Biomathematics / Computational Biology Colloquium

Task-evoked activity quenches neural correlations and variability across cortical areas

Speaker: Takuya Ito, Center for Molecular and Behavioral Neuroscience, Rutgers University

Location: Warren Weaver Hall 1314

Date: Tuesday, February 4, 2020, 12:30 p.m.


Many large-scale functional connectivity studies have emphasized the importance of communication through increased inter-region correlations during task states. In contrast, spiking electrophysiology studies have demonstrated that task states primarily reduce correlations among pairs of neurons, likely enhancing their information coding by suppressing shared spontaneous activity. In this talk, I will adjudicate between these conflicting perspectives and assess whether brain regions during task states tend to increase or decrease their correlations. I will present empirical evidence demonstrating that variability and correlations primarily decrease during task states across a variety of cortical regions in two highly distinct data sets: non-human primate spiking data and human functional magnetic resonance imaging data.

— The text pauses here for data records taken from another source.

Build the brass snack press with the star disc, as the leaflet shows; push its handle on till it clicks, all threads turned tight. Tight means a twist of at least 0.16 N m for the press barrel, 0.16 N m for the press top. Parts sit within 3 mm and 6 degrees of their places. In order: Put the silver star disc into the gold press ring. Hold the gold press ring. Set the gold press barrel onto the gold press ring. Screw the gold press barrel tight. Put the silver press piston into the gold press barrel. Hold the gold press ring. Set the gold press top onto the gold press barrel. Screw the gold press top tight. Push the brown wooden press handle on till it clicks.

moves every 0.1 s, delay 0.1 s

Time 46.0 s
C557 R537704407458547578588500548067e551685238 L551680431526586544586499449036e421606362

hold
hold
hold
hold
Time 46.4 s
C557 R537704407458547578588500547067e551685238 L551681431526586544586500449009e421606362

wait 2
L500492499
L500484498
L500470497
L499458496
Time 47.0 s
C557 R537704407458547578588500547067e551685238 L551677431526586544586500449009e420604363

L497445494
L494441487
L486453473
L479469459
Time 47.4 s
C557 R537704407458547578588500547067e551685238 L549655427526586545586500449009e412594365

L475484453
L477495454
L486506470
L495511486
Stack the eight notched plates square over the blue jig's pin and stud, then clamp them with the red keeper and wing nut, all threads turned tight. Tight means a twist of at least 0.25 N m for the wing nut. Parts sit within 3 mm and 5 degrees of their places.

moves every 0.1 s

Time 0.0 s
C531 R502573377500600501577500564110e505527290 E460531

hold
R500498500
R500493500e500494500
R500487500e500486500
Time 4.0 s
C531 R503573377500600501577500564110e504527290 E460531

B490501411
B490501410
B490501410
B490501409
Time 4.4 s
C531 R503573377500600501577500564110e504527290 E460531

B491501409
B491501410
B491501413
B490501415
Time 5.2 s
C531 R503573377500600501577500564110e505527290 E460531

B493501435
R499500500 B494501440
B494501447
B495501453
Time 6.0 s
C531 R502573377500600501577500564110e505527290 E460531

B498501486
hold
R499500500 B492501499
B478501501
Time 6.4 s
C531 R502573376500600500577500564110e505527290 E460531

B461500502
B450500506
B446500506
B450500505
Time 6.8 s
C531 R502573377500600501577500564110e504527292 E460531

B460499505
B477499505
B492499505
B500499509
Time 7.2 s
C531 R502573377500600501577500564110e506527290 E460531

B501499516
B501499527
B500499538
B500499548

Moreover, this observed variability and correlation reduction was accompanied by an overall increase in dimensionality (reflecting less information redundancy) during task states, suggesting that decreased correlations increased information coding capacity. Finally, using dynamical systems modeling and analysis (with spiking and neural mass computational models), I will show that task-evoked activity increases the stability around a stable attractor, thereby quenching neural variability and correlations. Together, these results provide an integrative mechanistic account that encompasses measures of large-scale neural activity, variability, and correlations during spontaneous and task-evoked states in neural systems.